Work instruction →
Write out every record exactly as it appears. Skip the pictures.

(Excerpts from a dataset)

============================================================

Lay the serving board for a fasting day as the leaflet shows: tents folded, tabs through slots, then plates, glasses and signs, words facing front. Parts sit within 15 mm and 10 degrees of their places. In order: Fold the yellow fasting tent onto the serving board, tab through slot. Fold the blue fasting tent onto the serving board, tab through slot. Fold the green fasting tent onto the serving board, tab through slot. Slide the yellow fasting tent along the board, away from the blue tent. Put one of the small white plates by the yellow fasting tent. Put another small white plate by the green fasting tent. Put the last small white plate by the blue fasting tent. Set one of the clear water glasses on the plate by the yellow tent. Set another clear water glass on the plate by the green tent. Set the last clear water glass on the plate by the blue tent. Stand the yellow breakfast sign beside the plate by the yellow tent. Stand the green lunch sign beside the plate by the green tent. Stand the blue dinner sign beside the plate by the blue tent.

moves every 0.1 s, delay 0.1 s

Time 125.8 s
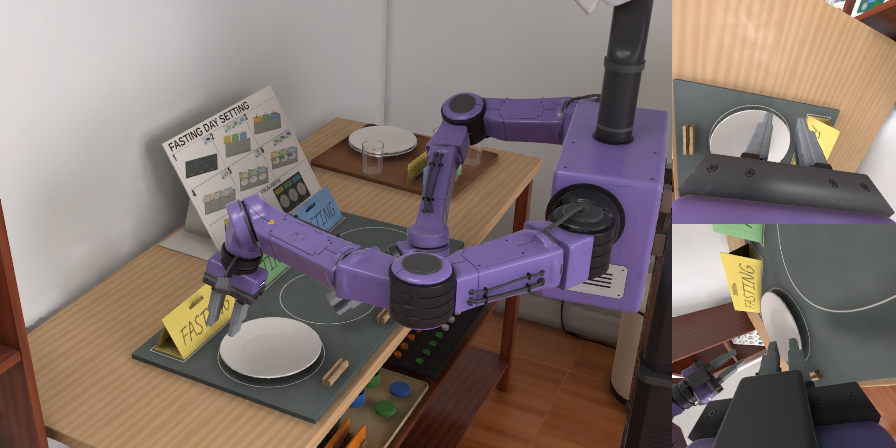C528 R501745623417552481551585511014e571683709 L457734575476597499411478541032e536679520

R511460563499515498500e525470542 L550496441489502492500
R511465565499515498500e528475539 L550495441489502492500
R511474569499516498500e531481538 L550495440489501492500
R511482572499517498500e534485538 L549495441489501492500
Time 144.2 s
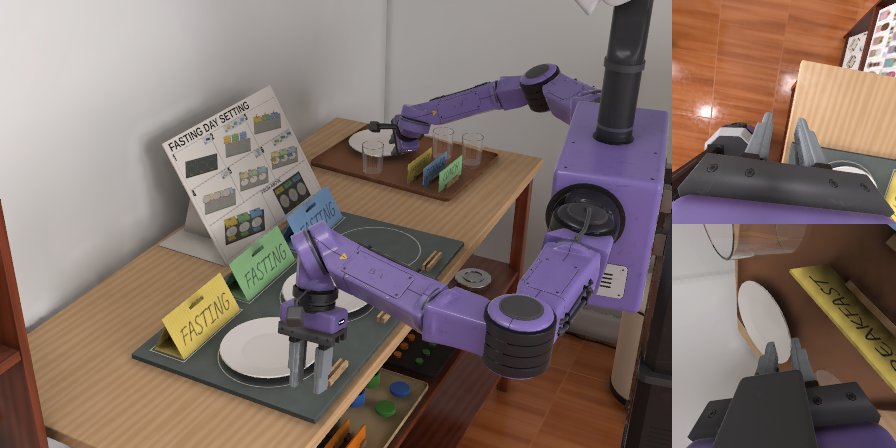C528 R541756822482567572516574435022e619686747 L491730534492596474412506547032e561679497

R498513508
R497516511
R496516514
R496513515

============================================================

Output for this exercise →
Lay the serving board for a fasting day as the leaflet shows: tents folded, tabs through slots, then plates, glasses and signs, words facing front. Parts sit within 15 mm and 10 degrees of their places. In order: Fold the yellow fasting tent onto the serving board, tab through slot. Fold the blue fasting tent onto the serving board, tab through slot. Fold the green fasting tent onto the serving board, tab through slot. Slide the yellow fasting tent along the board, away from the blue tent. Put one of the small white plates by the yellow fasting tent. Put another small white plate by the green fasting tent. Put the last small white plate by the blue fasting tent. Set one of the clear water glasses on the plate by the yellow tent. Set another clear water glass on the plate by the green tent. Set the last clear water glass on the plate by the blue tent. Stand the yellow breakfast sign beside the plate by the yellow tent. Stand the green lunch sign beside the plate by the green tent. Stand the blue dinner sign beside the plate by the blue tent.

moves every 0.1 s, delay 0.1 s

Time 125.8 s
C528 R501745623417552481551585511014e571683709 L457734575476597499411478541032e536679520

R511460563499515498500e525470542 L550496441489502492500
R511465565499515498500e528475539 L550495441489502492500
R511474569499516498500e531481538 L550495440489501492500
R511482572499517498500e534485538 L549495441489501492500
Time 144.2 s
C528 R541756822482567572516574435022e619686747 L491730534492596474412506547032e561679497

R498513508
R497516511
R496516514
R496513515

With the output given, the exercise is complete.